I still don't understand the issue that is trying to be solved here.

I need to define a regex to find and parse numbers from strings, and the library that I use to deal with numbers only supports std::numpunct

std::numpunct does not support multiple bytes for the separators, so returning the correct values for the selected locale is impossible.

There is no easy alternative provided, because (as far as I understand) no solution is better option, than broken (but close enough and maybe for some people acceptable) solution.

So the issue is that the current std::numpunct implementation used by Boost.Locale should fall back to the values of the C locale if the separators would be multi-byte to provide a "best-effort solution" for those cases, correct?

Can you show a few simple test codes and expected outputs?

Flamefire avatar Jul 24 '22 15:07 Flamefire

I have put some code in the repository on GitHub I have used couple options to show what is going on with std, icu and posix backends for 3 different locales and couple ways of formating output (fmt and stringstream). I have also add a possibility to check how Qt behaves with same locales.

It is worth mentioning what locales I have on my OS:

$ locale -a C C.UTF-8 en_US.utf8 pl_PL.utf8 POSIX

Question is: Should different backends behave differently in the same conditions? Right now ICU locale for FMT is always behaving like there is only C locale available, even if there is only single character group delimiter. Backends like std and posix are doing that only for locales not available in the OS, for others they provide "best-effort solution" (empty char instead of nbsp for pl_PL). In case of en_US it is correct delimiter as there is only single character.

Stream based formating works well, but only for ICU, as std and posix provide only "best-effort" and produce the same output as in case of FMT format, so C for missing locales, and "best-effort" for multi character ones.

QtLocale formatting is using ICU under the hood. As you can see numbers are formatted correctly in all cases.

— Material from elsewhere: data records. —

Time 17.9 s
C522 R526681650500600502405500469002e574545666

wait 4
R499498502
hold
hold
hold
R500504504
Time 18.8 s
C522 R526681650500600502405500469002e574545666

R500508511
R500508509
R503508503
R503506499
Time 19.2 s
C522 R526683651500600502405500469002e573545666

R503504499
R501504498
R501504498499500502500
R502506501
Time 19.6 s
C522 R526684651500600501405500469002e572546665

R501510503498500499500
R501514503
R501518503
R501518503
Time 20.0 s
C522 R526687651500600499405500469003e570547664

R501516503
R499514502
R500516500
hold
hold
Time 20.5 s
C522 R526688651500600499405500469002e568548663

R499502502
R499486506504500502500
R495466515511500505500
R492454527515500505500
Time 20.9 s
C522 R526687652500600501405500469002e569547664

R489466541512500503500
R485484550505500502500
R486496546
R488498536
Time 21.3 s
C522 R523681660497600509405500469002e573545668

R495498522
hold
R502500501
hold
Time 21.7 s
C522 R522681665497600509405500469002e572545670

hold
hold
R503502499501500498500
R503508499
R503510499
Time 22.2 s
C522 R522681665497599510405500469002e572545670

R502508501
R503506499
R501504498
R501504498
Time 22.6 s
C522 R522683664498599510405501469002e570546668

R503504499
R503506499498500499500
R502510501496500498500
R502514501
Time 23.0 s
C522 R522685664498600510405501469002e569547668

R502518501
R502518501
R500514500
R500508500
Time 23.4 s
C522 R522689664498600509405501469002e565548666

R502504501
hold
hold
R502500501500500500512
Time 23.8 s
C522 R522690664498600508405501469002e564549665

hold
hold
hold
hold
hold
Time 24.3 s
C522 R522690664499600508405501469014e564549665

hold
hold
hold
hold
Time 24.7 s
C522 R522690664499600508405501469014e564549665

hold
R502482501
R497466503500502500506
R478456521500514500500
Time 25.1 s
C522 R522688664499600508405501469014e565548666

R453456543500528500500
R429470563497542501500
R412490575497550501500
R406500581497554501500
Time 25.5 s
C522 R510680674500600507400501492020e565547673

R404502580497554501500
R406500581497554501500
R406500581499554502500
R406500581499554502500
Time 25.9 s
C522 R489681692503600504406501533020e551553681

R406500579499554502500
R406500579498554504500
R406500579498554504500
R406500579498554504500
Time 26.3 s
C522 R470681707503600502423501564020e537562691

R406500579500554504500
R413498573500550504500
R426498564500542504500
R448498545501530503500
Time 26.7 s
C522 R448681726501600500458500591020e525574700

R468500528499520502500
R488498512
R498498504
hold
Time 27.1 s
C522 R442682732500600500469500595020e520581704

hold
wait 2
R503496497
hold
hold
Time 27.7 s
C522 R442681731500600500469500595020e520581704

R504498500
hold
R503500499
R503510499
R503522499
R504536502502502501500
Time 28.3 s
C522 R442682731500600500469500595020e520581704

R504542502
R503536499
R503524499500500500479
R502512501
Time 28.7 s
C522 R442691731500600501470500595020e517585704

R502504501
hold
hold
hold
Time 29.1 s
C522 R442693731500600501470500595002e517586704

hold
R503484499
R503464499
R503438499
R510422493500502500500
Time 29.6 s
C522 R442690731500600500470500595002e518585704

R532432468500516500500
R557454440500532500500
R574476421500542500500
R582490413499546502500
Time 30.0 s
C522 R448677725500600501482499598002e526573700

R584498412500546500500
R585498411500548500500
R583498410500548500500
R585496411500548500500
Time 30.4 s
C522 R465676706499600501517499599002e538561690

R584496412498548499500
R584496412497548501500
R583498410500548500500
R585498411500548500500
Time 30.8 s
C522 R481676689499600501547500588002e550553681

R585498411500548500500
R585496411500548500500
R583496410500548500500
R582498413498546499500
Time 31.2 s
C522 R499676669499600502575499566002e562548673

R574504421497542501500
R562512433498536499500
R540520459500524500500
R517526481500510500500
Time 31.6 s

To sum up. I don't know if there should be "reasonable" replacement in case of multi-character separators or just fallback to C locale. I want to have one because it is convenient, but that might be not good enough (there might be some projects that rely on that behavior). On the other hand there is no easy way of formatting int/double values correctly for multiple locales except for ICU + streams, which is not always a possibility (like libfmt).

There should be easily accessible and correct solution for a community. It was not "so easy" to write a code to inherit from std::numpunct to get at least "best-effort" results, and believe me I was determined. For now I can see couple options:

  • modify ICU backend and return "best-effort" separator. Problem is if it should be coherent with std and posix and return empty separator for nbsp or ' '. Other issue is some people may depend on current "broken" solution, but I don't know if it is a big deal
  • provide a header with custom facet that can be used to obtain separators, grouping and delimiters but as a correct type. Maybe there is already one somewhere, but I was not able to find it.
  • Force C++ standardization group to fix std::numpunct facet - how long could it take, and how hard can it be, right?

bialasjaroslaw avatar Jul 24 '22 18:07 bialasjaroslaw

Ok, I'll tackle that soonish although I can't provide estimates. First I want to get the tests of this lib back passing to avoid introducing regressions.

Question is: Should different backends behave differently in the same conditions?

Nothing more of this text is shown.